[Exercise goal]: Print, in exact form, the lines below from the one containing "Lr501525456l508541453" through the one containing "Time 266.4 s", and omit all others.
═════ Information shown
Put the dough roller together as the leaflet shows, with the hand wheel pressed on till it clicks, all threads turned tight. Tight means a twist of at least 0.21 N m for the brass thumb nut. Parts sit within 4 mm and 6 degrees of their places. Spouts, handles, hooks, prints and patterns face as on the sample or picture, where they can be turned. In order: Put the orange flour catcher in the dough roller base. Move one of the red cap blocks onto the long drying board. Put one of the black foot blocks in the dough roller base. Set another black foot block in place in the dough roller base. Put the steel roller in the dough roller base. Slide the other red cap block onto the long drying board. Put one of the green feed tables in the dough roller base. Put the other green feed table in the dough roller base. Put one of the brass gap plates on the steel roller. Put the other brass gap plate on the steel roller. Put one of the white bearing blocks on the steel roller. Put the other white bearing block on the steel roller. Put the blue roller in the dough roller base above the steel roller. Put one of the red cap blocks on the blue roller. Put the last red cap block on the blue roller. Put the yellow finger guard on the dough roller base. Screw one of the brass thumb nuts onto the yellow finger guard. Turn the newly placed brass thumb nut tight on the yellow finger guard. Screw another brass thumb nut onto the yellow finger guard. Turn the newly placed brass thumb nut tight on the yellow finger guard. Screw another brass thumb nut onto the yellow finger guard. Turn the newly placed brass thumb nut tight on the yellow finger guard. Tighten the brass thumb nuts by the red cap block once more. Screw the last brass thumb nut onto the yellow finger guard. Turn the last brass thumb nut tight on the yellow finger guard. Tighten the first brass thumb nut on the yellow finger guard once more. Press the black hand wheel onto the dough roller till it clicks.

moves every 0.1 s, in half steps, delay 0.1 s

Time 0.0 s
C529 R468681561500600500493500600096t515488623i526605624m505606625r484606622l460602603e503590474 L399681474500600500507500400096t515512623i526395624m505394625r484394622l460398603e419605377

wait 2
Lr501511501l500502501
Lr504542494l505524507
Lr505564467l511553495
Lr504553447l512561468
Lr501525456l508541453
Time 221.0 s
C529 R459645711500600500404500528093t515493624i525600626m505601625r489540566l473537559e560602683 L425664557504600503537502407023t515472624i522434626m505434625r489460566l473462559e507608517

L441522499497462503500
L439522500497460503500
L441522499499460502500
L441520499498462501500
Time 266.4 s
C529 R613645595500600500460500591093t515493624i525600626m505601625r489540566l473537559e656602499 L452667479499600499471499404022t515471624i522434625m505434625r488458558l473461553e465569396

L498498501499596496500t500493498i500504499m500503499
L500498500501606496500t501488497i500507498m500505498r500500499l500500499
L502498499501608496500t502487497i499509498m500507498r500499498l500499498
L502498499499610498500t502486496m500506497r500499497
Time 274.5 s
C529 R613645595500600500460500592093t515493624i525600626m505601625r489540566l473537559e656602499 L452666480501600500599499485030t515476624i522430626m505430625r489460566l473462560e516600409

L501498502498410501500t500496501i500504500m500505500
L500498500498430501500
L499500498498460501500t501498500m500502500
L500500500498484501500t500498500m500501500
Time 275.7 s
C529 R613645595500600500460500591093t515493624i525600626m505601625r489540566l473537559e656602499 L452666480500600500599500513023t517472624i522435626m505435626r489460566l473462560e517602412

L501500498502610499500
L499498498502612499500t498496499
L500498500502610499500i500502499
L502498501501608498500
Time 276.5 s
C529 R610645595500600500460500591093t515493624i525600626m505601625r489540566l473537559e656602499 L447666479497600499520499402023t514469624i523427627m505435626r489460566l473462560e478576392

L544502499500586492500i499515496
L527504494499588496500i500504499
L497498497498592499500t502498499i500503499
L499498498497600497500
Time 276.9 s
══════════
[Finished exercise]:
Lr501525456l508541453
Time 221.0 s
C529 R459645711500600500404500528093t515493624i525600626m505601625r489540566l473537559e560602683 L425664557504600503537502407023t515472624i522434626m505434625r489460566l473462559e507608517

L441522499497462503500
L439522500497460503500
L441522499499460502500
L441520499498462501500
Time 266.4 s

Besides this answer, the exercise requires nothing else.